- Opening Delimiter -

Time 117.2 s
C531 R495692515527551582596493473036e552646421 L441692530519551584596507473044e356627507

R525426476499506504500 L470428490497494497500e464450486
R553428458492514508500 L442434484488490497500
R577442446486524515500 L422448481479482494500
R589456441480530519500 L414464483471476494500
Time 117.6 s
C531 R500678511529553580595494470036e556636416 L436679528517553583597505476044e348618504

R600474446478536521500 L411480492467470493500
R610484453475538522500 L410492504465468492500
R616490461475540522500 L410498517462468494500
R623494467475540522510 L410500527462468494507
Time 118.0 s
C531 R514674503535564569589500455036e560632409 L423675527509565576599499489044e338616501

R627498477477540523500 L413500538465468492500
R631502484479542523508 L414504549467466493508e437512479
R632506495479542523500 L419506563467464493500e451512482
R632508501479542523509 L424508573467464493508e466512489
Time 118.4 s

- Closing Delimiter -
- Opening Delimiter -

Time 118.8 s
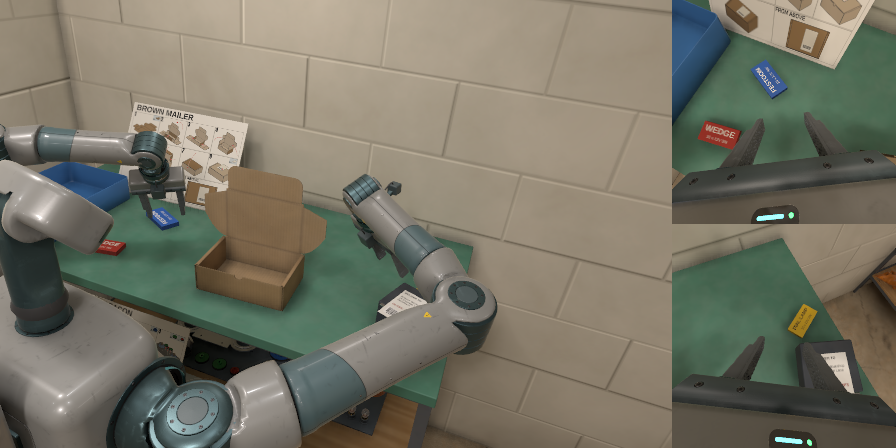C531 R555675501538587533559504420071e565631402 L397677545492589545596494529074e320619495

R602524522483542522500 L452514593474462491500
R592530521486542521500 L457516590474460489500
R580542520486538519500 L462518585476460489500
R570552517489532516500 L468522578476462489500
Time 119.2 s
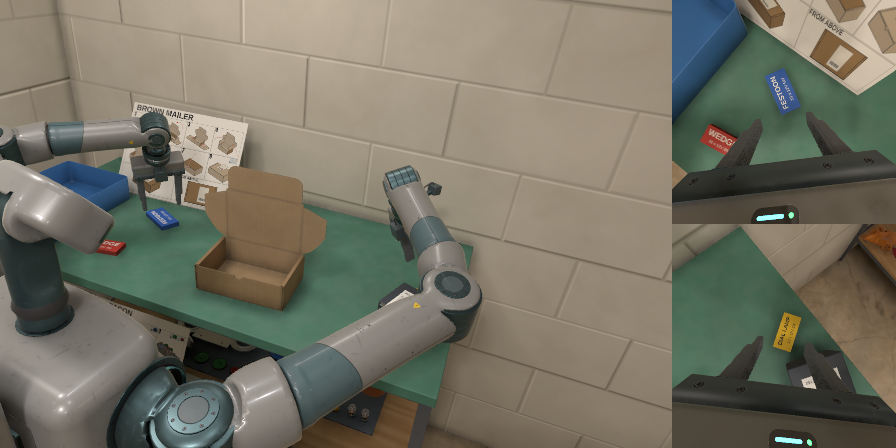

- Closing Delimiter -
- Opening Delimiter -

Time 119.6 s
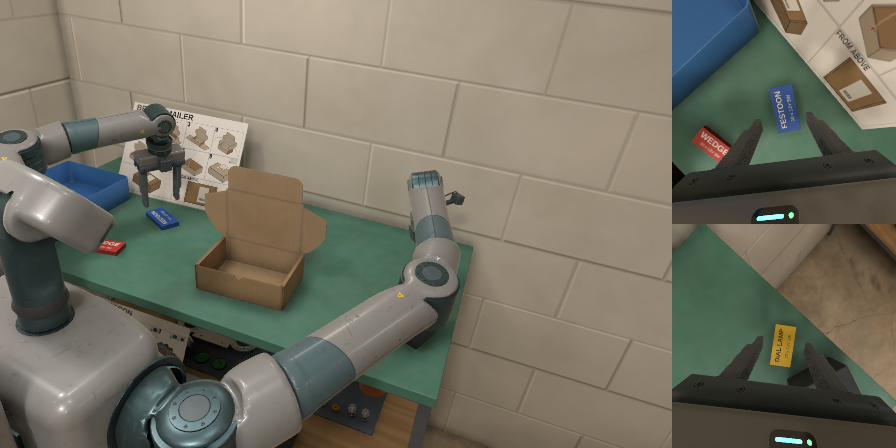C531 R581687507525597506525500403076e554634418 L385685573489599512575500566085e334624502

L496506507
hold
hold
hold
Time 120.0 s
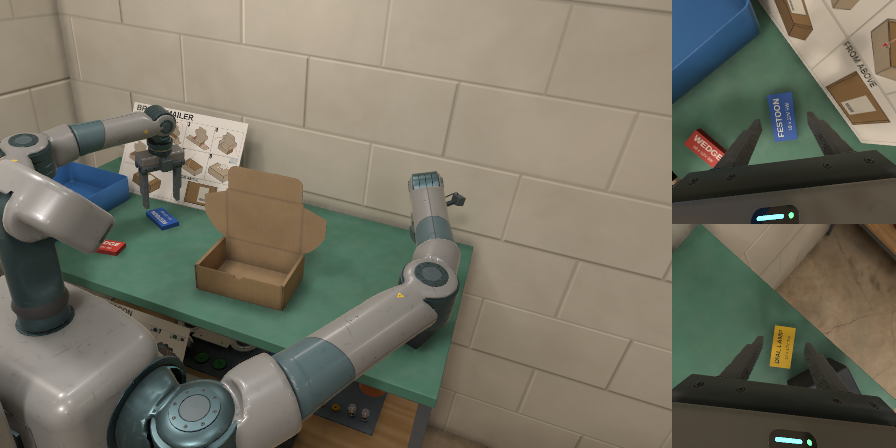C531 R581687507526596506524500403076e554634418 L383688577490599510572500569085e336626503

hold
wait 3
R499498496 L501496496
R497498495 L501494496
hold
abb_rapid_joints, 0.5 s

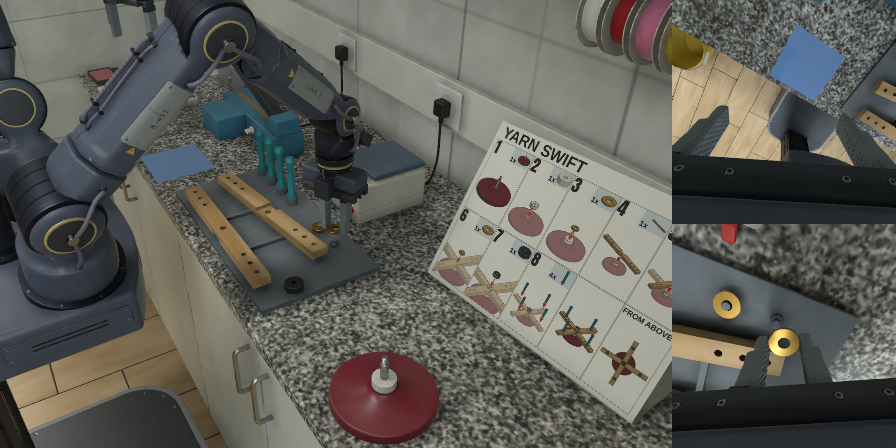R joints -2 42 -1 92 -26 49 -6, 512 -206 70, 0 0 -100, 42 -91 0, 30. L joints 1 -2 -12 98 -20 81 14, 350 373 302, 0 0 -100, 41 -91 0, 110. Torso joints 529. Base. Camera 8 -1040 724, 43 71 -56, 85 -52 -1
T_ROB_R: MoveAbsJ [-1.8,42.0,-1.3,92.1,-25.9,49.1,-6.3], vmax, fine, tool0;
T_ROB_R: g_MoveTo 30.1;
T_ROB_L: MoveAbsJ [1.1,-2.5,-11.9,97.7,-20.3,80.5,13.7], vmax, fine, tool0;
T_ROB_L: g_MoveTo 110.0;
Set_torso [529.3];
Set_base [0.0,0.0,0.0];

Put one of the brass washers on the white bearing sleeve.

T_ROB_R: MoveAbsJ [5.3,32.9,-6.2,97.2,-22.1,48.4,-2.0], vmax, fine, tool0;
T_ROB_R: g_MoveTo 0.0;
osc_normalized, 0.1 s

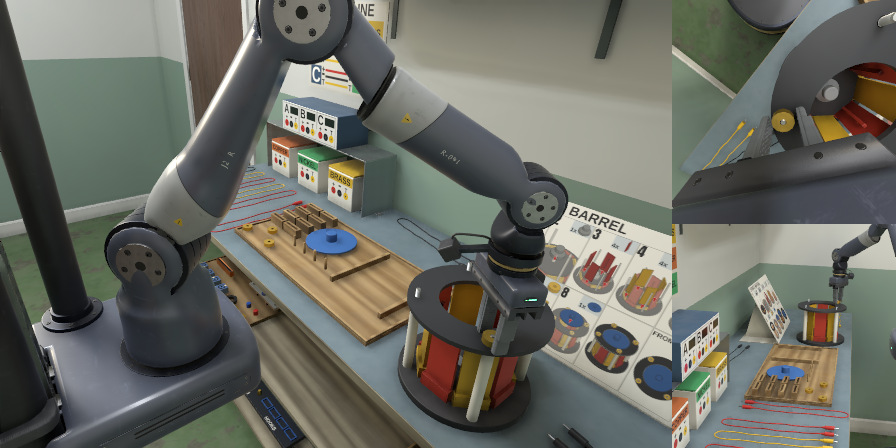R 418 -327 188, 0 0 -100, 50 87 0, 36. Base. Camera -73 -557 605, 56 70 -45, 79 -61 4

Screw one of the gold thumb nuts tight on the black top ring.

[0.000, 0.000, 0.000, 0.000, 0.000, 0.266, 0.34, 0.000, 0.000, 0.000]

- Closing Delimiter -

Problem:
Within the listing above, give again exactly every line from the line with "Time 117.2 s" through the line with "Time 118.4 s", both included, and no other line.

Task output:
Time 117.2 s
C531 R495692515527551582596493473036e552646421 L441692530519551584596507473044e356627507

R525426476499506504500 L470428490497494497500e464450486
R553428458492514508500 L442434484488490497500
R577442446486524515500 L422448481479482494500
R589456441480530519500 L414464483471476494500
Time 117.6 s
C531 R500678511529553580595494470036e556636416 L436679528517553583597505476044e348618504

R600474446478536521500 L411480492467470493500
R610484453475538522500 L410492504465468492500
R616490461475540522500 L410498517462468494500
R623494467475540522510 L410500527462468494507
Time 118.0 s
C531 R514674503535564569589500455036e560632409 L423675527509565576599499489044e338616501

R627498477477540523500 L413500538465468492500
R631502484479542523508 L414504549467466493508e437512479
R632506495479542523500 L419506563467464493500e451512482
R632508501479542523509 L424508573467464493508e466512489
Time 118.4 s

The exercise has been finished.